The series returned by way of School Rumble author Jin Kobayashi with the special one-shot Kaettekita Hentai Kamen (帰ってきた変態仮面) in the magazine Jump Square in February 2008. A one-shot manga titled Hentai Kamen S: Hentai Kamen Second (ヘンタイカメン セカンド, Hentai Kamen S: Hentai Kamen Sekando) was published in the May issue of Jump Square to promote the live-action film.

=== Live-action films ===

The original manga was adapted into a live action film in 2013. The DVD release of the live-action film included an original manga telling a side-story of the film. The trailer to the live action film was first teased at the end of Evangelion 3.0, but was set for release on April 13, 2013. Hentai Kamen was used in a 'movie manners' segment that was released in select theaters; it drew attention for its unique and interesting way of reminding patrons.

The movie was directed by Yūichi Fukuda, known for manga-based TV dramas like One Pound Gospel and Saru Lock.

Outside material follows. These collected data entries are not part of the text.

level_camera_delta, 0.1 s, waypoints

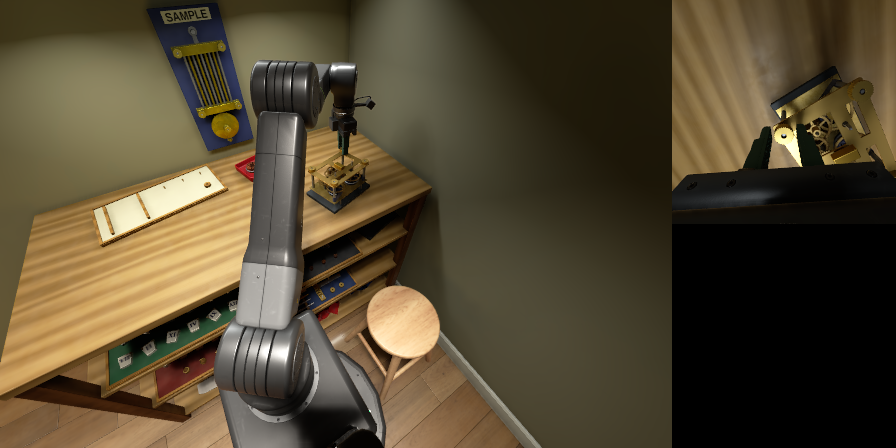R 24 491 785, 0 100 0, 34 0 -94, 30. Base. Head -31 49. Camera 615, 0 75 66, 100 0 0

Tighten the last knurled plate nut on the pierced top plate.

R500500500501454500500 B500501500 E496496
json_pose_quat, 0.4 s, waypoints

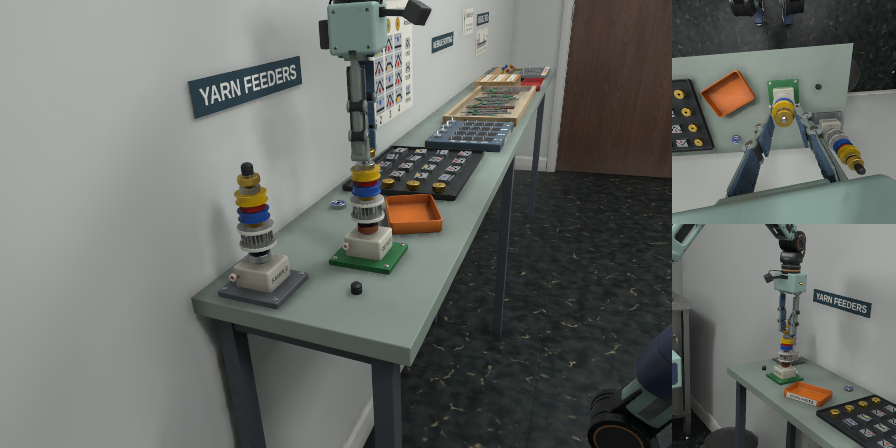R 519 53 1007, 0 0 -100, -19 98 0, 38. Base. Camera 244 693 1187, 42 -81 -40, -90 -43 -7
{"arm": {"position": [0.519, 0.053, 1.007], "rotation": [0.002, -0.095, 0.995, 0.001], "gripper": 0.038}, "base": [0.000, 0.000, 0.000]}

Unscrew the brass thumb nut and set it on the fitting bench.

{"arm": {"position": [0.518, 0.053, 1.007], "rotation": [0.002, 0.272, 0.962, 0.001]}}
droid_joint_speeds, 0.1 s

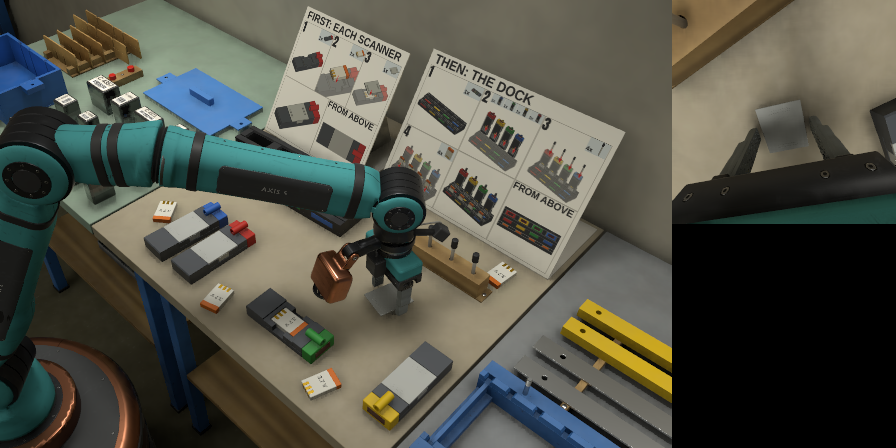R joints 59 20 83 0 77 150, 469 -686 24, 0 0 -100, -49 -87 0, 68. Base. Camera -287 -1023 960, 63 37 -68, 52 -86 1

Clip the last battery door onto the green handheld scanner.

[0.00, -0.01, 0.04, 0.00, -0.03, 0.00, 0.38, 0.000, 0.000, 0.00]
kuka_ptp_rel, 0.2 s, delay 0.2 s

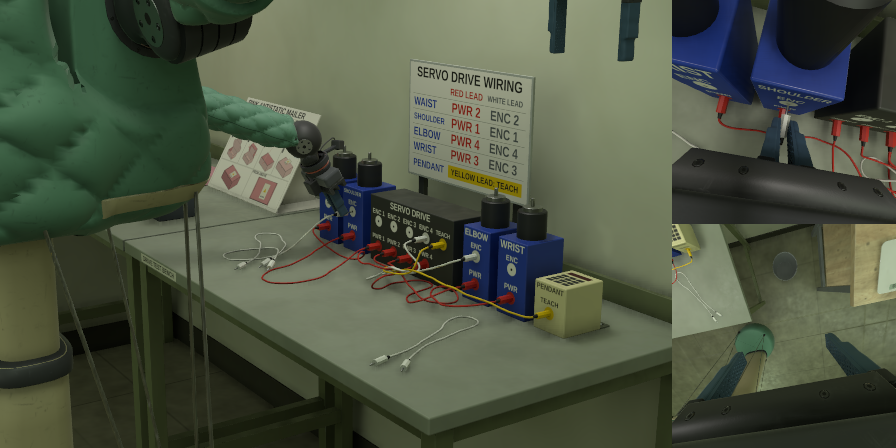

The cast includes Ryohei Suzuki as the protagonist Kyosuke and Fumika Shimizu as the lead girl. The theme song is "Emotions" by Man With A Mission and the insert theme song is "Blast" by Anthem.

It did not make Box Office Mojo's list on its first weekend, but attained 12th place for the second and third weeks of its theatrical run. On April 29, it was announced that the movie had grossed 100 million yen at the box office. Despite its small scale showing, the first week earnings were ten times better than projected box office expectations. The movie was originally planned to be a direct-to-DVD release.

On July 18, 2013, the New York Asian Film Festival announced the film as their Audience Award winner and recipient of the Daniel A. Craft Award for Excellence in Action Cinema.

A second film, Hentai Kamen: Abnormal Crisis, was released in 2016.